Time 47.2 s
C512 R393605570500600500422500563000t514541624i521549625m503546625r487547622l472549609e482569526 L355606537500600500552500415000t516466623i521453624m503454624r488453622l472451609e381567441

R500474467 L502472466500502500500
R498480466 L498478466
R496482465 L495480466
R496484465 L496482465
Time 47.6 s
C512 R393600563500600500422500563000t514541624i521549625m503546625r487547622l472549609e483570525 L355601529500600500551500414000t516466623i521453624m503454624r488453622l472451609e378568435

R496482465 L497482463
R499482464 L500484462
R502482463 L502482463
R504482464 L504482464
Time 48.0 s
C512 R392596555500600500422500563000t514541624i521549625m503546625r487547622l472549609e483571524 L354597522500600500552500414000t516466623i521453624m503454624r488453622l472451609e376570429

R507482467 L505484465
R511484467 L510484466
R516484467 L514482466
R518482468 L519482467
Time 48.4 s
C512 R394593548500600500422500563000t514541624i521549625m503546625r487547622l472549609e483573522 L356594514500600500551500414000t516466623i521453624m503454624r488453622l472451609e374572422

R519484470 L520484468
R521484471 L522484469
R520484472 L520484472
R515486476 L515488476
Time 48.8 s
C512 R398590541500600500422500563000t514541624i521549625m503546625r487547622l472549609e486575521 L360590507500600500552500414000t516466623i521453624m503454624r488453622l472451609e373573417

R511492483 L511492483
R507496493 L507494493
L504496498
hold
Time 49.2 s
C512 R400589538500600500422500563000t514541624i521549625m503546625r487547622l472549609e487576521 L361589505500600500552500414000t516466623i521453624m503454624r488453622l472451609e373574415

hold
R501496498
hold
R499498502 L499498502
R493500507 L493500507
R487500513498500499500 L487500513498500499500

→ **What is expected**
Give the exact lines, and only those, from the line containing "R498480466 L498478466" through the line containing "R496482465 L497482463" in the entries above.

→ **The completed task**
R498480466 L498478466
R496482465 L495480466
R496484465 L496482465
Time 47.6 s
C512 R393600563500600500422500563000t514541624i521549625m503546625r487547622l472549609e483570525 L355601529500600500551500414000t516466623i521453624m503454624r488453622l472451609e378568435

R496482465 L497482463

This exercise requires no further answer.